Ссылки для упрощенного доступа

"Если потерять себя, то дальше что?" Возможно ли честное документальное кино в сегодняшней России


Сенатор от Тывы Дина Оюн вручает победителям грамоты "за сохранение традиций сарлыководства"
Сенатор от Тывы Дина Оюн вручает победителям грамоты "за сохранение традиций сарлыководства"

За три дня до начала V Международного кинофестиваля Lendoc, который проходил в Петербурге 23–27 августа, режиссер-документалист Светлана Стасенко узнала, что ее фильм снят с программы без объяснения причин. Позднее стало известно об анонимном доносе. Автор анонимки утверждал, что "на победу в конкурсе от Минкульта претендует фильм ярой русофобки Светланы Стасенко". Причиной же так называемой "русофобии" доносчик назвал некие посты в фейсбуке, которые Светлана, по ее словам, не писала. Официальных разъяснений случившегося от организаторов фестиваля не последовало.

Текст: "Окно"

"Я, безусловно, за мир. Но, если люди, желающие добра и мира своей стране, – "русофобы", то кто же тогда, извините, "русофилы"?" – написала Светлана у себя в фейсбуке, узнав про анонимку.

Чуть ранее фильм Светланы Стасенко "Здесь выживут только сарлыки" был показан в конкурсе неигрового кино на фестивале "Окно в Европу" в Выборге. Главный приз на этот раз не был вручен никому. "Мы пытаемся спрятаться за стенами нашей профессии, но жизнь вносит свои коррективы. Не можем вручить в этом году Гран-при", – загадочно заявил на подведении итогов фестиваля "Окно в Европу" председатель неигрового жюри Алексей Федорченко. В кулуарах же фестиваля говорили, что приз должна была получить Светлана Стасенко.

Светлана Стасенко
Светлана Стасенко

Она – сценарист и режиссер, автор десятков документальных фильмов, неоднократный лауреат российских и международных кинофестивалей. Ее новый фильм "Здесь выживут только сарлыки" – это рассказ о тувинских стоянках на самой высокой вершине Восточной Сибири, Монгун-Тайге, где разводят горных яков – сарлыков. Здесь не бывает туристов, а люди живут тем же укладом, что и тысячу лет назад.

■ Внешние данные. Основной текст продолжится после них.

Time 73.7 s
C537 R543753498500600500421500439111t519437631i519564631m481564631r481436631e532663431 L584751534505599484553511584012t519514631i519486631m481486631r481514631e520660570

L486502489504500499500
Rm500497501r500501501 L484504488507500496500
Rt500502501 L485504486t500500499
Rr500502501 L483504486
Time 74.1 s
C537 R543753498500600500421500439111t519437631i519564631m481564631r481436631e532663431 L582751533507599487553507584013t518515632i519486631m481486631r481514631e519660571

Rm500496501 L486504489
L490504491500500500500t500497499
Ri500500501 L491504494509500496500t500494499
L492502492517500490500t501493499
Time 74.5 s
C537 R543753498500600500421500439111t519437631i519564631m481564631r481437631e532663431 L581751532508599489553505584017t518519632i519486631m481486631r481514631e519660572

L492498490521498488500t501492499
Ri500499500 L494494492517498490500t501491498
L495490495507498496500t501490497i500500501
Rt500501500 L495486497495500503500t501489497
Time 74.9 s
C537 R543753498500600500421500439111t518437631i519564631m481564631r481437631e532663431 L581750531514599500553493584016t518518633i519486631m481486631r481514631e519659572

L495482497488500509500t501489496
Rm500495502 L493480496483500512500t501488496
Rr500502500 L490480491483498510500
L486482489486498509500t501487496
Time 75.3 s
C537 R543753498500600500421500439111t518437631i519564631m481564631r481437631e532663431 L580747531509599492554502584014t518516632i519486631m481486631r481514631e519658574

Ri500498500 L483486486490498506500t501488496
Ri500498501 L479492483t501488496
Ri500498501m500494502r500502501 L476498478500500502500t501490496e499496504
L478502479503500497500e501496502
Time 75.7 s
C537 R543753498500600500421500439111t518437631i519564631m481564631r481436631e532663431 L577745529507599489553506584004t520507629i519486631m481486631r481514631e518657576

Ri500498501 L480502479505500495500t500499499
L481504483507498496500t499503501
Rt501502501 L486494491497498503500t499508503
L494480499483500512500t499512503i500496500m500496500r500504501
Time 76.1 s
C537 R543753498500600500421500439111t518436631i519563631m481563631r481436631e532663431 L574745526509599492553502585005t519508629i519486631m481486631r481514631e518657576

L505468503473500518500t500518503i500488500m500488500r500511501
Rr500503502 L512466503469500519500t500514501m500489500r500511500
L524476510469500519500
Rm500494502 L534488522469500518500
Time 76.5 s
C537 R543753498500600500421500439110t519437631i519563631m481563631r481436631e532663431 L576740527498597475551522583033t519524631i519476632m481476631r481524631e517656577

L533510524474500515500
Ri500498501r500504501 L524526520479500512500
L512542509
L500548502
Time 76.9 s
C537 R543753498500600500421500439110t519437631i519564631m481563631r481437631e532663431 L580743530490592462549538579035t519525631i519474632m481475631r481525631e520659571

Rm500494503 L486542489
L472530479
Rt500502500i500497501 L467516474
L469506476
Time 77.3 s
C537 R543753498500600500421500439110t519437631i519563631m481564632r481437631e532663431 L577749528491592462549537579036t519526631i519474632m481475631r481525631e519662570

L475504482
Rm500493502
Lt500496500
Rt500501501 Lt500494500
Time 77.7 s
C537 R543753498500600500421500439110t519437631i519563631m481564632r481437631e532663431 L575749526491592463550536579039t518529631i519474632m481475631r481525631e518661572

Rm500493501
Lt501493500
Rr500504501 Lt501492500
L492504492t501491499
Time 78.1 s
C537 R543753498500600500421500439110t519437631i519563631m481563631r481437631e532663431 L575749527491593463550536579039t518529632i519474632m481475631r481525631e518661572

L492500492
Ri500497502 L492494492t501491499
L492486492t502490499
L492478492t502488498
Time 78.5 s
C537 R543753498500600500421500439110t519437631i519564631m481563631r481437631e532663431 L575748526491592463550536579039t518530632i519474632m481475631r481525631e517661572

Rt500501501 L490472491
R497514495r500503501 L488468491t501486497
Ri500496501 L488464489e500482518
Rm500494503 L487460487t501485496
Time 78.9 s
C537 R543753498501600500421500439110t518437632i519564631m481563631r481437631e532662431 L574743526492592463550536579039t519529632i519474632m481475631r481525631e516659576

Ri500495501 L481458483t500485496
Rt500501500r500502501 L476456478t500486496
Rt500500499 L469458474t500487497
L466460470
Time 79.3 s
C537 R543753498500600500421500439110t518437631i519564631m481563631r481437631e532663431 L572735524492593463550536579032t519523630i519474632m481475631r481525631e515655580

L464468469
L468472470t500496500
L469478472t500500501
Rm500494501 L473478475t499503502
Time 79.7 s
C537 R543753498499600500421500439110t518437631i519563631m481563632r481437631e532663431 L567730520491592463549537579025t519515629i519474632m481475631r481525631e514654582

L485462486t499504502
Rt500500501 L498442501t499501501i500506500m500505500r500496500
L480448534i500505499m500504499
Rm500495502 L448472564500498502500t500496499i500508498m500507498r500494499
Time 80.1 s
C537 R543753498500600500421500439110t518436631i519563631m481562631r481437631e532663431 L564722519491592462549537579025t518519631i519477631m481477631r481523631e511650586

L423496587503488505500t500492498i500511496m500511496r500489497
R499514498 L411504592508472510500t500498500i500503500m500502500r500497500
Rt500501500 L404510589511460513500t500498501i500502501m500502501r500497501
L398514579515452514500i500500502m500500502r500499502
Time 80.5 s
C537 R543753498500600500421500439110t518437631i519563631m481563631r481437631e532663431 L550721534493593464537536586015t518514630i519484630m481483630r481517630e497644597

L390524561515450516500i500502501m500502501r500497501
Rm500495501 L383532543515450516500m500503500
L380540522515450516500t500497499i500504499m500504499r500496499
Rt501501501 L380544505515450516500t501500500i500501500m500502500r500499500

В интервью "Окну" Стасенко рассказала о том, можно ли в сегодняшней России снимать честное документальное кино и почему даже этнография становится политическим и опасным сюжетом.

"Большой скульптурный портрет общества"

– Вы остаетесь в России?

– Да, конечно. Я же документалист, и мне важно то, что происходит здесь и сейчас. То, что происходит с людьми, что происходит с душами человеческими.

– А что происходит?

– Непонятно. Я пыталась разговаривать с людьми, которые, скажем так, придерживаются другой точки зрения. Начинаешь задавать им вопросы – и они начинают от тебя увиливать и как-то тебя тихо ненавидеть, потому что ответов у них нет. А мне важно понять; я же не пропагандист и агитатор, мне важно, что в душе у человека происходит.

– Такие разговоры, помимо прочего, еще и небезопасны.

– Ну, а как? Понимаете, если потерять себя, перестать быть равным себе, а дальше что? Я верующий человек, и я прекрасно отдаю себе отчет в том, что продать душу дьяволу легко, а обратно выкупить еще ни у кого не получилось.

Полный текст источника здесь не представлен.